In the given equation $4a=9\Rightarrow a=\large\frac{9}{4}$
The curve is open rightward with the focus as $\big(\large\frac{9}{4}$$,0\big)$
Step 2:
$y=3x$ is a straight line.
Next let us find the point of intersection of the line and the parabola.
$y^2=9x$-----(1)
$y=3x\Rightarrow y^2=9x^2$
Hence substituting this in equ(1) we get,
$9x^2=9x$
$9x(x-1)=0$
$\Rightarrow x=0$ and $1$
Hence the points of intersection are 0 and 1.
The area of the required region is as shown in the fig.

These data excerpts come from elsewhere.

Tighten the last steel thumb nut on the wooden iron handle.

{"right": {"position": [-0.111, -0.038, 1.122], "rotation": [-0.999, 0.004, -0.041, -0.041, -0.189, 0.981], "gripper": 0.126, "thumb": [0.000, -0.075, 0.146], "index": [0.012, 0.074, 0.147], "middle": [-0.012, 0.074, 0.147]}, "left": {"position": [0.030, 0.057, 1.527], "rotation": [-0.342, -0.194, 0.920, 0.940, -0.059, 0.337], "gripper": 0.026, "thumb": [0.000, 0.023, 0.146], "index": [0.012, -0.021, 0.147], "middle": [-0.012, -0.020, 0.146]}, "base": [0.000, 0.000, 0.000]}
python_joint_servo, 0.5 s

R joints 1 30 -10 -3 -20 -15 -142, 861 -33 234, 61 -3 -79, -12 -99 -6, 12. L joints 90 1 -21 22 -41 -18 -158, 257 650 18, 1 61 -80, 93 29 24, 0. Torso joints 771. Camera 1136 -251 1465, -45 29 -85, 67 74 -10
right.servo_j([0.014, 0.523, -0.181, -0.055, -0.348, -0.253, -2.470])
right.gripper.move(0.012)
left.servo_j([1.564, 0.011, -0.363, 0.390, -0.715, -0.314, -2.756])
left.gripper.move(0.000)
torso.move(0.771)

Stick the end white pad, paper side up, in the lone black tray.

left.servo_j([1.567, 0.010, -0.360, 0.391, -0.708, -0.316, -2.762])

Now let us evaluate the area of the required region.
Step 3:
$A=\int_0^1(y_2-y_1)dx.$
When $y_2=3\int_0^1\sqrt xdx$ and $y_1=\int_0^1 3xdx.$
$A=3\int_0^1\sqrt xdx-3\int_0^1 xdx.$
On integrating we get,
$A=3\begin{bmatrix}\large\frac{x^{\Large\frac{3}{2}}}{\Large\frac{3}{2}}\end{bmatrix}_0^1-3\begin{bmatrix}\large\frac{x^2}{2}\end{bmatrix}_0^1$
$\;\;=2\begin{bmatrix}x^{\large\frac{3}{2}}\end{bmatrix}_0^1-\large\frac{3}{2}\begin{bmatrix}\normalsize x^2\end{bmatrix}_0^1$
On applying limits we get,
$2[1-0]-\large\frac{3}{2}$$[1-0]=2-\large\frac{3}{2}=\frac{1}{2}$
Hence the required area is $\large\frac{1}{2}$sq.units.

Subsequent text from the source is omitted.